宁殇与楚雨杰对看了一起,俩人同时起身,追宁倩去了。
胡涂则是看着几个人的背影,久久缓不过来,这世间的事,还真是多变。
犹记得母亲曾说过,堂哥一定会娶高雯的。
呵呵……
转眼,却有了一个别的女人为他生的孩子。
爱情,真有存在吗?
“你好。
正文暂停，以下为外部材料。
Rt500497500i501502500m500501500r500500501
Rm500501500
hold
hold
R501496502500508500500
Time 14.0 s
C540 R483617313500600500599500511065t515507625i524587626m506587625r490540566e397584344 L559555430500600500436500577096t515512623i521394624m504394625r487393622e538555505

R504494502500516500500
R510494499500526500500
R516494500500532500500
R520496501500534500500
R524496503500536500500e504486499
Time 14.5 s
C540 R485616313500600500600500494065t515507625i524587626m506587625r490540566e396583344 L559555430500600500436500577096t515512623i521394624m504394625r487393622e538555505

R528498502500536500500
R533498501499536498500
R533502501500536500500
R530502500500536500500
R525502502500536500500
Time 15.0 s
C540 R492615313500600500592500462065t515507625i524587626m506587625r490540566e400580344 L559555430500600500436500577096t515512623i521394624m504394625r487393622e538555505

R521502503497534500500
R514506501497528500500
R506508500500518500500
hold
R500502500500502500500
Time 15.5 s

”
清脆悦耳的女声,突然自背后响起。
胡涂怔了下,转头,便见一女人,站在她身后的沙发边,嘴角上扬,眉眼带笑。
灰白色的头发,已被染成了黑色。
一身时尚端庄的穿着,面上的痞气已然收敛,只余下大方得体。
与那晚的她,简直判若两人,和小叔倒是般配了起来。
之前的那点不爽,此刻,也消失殆尽,还能挑刺吗?挑不了了……
是啊,能被宁谦看上的女人,怎么可能真是那么不靠谱?
她深吸了口气,将手中装着开水的杯子,放在茶几上,缓缓站起身,“你好。”
女人对她伸出了手,“你叫涂涂吧?我叫周晓,上次,很抱歉,我……我误会你和阿谦了。”
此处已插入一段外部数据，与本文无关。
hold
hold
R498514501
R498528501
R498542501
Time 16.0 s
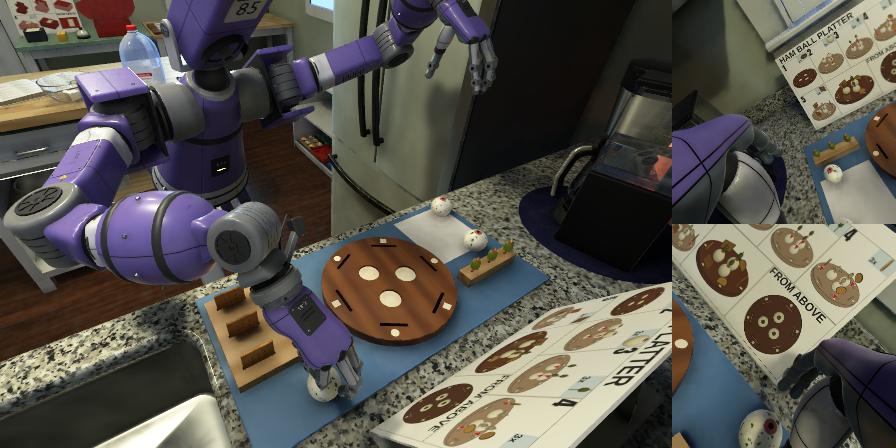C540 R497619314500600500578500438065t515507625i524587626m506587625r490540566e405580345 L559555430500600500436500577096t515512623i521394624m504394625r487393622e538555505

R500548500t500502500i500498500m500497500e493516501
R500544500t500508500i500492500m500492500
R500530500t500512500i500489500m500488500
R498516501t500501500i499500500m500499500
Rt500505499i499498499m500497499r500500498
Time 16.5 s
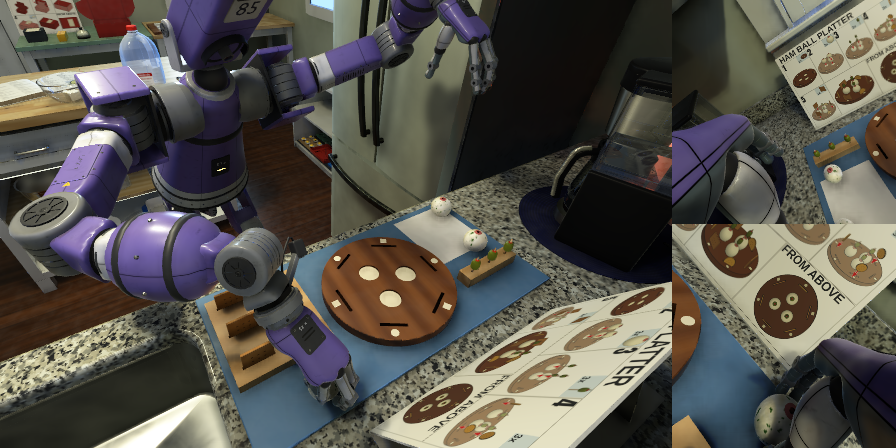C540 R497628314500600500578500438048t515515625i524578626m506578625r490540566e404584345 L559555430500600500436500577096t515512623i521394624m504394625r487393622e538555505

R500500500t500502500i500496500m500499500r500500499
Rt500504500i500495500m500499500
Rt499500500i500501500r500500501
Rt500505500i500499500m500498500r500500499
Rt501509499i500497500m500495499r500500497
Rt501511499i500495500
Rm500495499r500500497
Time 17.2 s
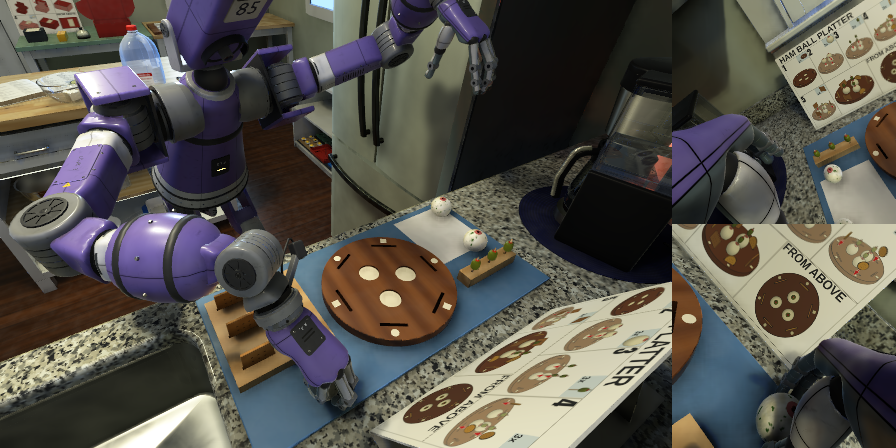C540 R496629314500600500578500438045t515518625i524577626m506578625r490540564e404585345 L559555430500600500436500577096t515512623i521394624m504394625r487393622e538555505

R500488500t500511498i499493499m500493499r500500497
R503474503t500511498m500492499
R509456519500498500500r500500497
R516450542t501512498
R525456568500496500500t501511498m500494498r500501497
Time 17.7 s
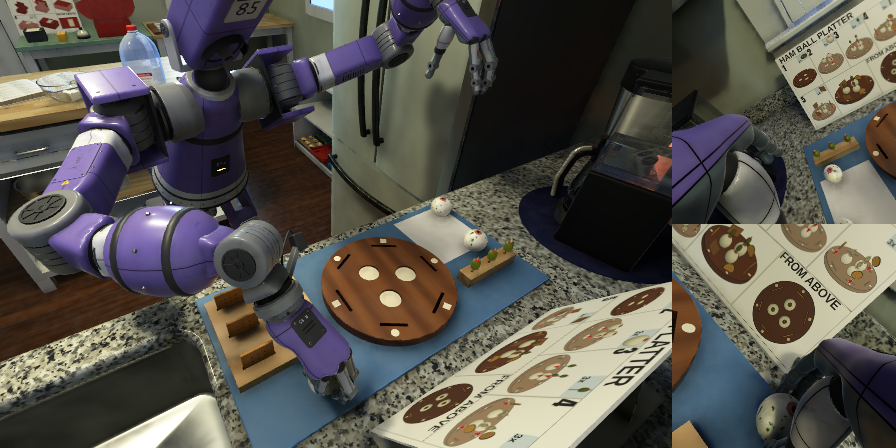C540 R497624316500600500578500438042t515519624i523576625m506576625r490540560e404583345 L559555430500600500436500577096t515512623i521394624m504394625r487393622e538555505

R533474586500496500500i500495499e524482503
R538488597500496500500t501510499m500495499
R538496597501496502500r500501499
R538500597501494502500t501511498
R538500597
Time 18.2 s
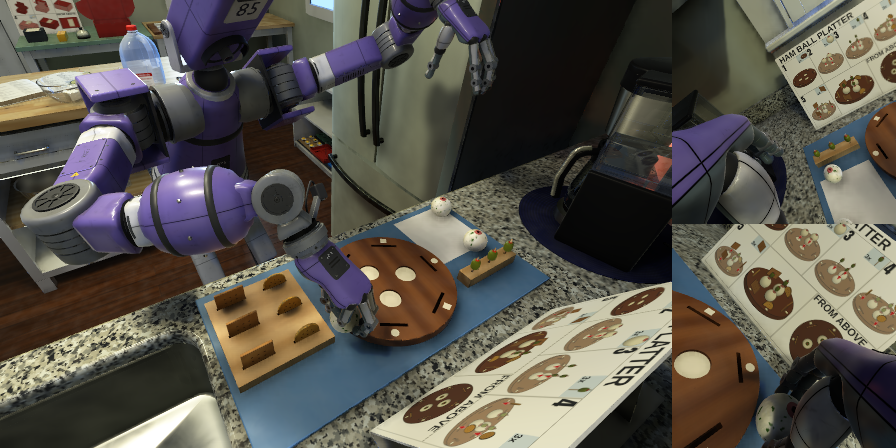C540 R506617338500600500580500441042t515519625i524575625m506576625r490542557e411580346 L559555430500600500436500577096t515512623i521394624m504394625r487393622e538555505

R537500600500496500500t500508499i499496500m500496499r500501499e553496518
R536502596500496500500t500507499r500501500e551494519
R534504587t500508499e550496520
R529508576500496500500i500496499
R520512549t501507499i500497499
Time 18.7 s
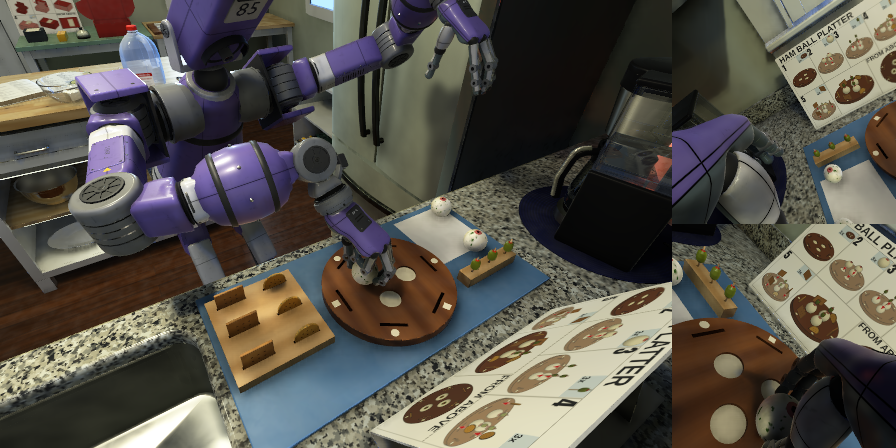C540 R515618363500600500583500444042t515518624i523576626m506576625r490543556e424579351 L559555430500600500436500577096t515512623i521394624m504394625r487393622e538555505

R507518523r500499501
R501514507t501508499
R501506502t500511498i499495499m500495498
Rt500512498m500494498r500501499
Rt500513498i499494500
胡涂心里酸酸的,面上却笑着道:“你好,那个,你坐,这有水果先吃点,我小叔呢?”
周晓往右上侧的方向指了指,“他遇到几个认识的,一会儿会过来。”
说着,便在她左侧的沙发上坐了下来,双腿并拢,微微内收,背脊挺直,嘴角含笑,一举一动,皆可以看出,她有着极高的修养,并不是装出来的。
只是,想着,那晚的她。
胡涂忍不住的蹙眉,说不出的惊讶。
“周晓姐,你回来了。”随着一道惊喜声响起,楚雨琳几乎是跑了过来,在周晓身侧坐下。
拉着周晓的手,很是亲密。
明显,她们很熟。
上次楚雨琳拿刀刺她那事后,俩人见面,胡涂就一直躲着她。
“小琳子,好久不见。”周晓侧身,面对着楚雨琳。
“周晓姐,这两年,你去哪里了?”
又是这两年,胡涂犹记得,那天,宁谦也这么问过她。
她不由得,双手攥在一起。
周晓将耳边的短发拢到耳后,刚准备开口,一道修长的身影,从另一侧走了过来。
“小……小舅舅。”楚雨琳出声,上次的事后,她见着宁谦,有点怵。
胡涂闻身,抬头,便见宁谦身长玉立的站在茶几一侧,看上去,面色平静,微低着头,看着楚雨琳与周晓的方向。
大概是察觉到她的目光,他蹙眉,转过头看过来。
就在胡涂以为,他会和她打个招呼时,他漠不关心的,转回头去。
胡涂一愣,如同一盆冷水浇在了头上一般,从头到脚,凉了个透彻。
心也跟着,冷了几分。
想她之前,真是自作多情了,居然曾以为,小叔对她是不一样的。
呵呵……
她收回视线,待平稳了情绪捂,她缓缓站起身,对着周晓点了点头,“周晓姐,小叔,我去看下我妈。”
她也随着楚雨琳叫她周晓姐,也不管这样的称呼乱不乱。
也不管宁谦有没有看她,转身,直了背脊,走向大厅另一侧。
她向来,存在感比较低,所以,她所到之处,并没人会注意。
以至于,她是否在不在,似是也没那么重要。
在走过人群一段距离后,她转了个身,上了楼。
二楼的栏杆处,母亲一身旗袍扶着栏杆背着她而立,五十左右的年龄,身材却保养得十分好,全身上下,看不到一处多余的赘肉。
“妈。”
宁母闻声,回头,却并未回应,只是直直的盯着胡涂,不说话。
她的眼神有些复杂,胡涂向来不擅长揣读人心。
见母亲这样盯着她看,她咬了咬唇,松开,心里有些虚。
“妈。”她又出声唤了声。
母亲这才将视线自她身上收回,
“那周晓是你小叔大学同学,学的和你小叔一个专业,俩人的智商都很高,在it行业,和你小叔一样,非常出色,巧的是,她的爷爷和爷爷曾经也是同学,家境优渥,她爸位高权重,官场上的,她母亲是个非常有名的主持人,家里,就她一人,独生女。”
母亲缓缓道来,每多说一句,胡涂的心,沉下一分。
哪里是什么乱七八糟的女人?
这分明是门当户对,各方面条件都相当的人。
枉她那晚,还说她配不上宁谦。
先不说,她智商能与宁谦媲美。
就是这身世,比起宁谦私生子的身份,也是足够。
如果说这之前,她还不自量力的不死心,母亲这番话,就如同一块巨石,将她漂浮不定的心,直接压到了谷底。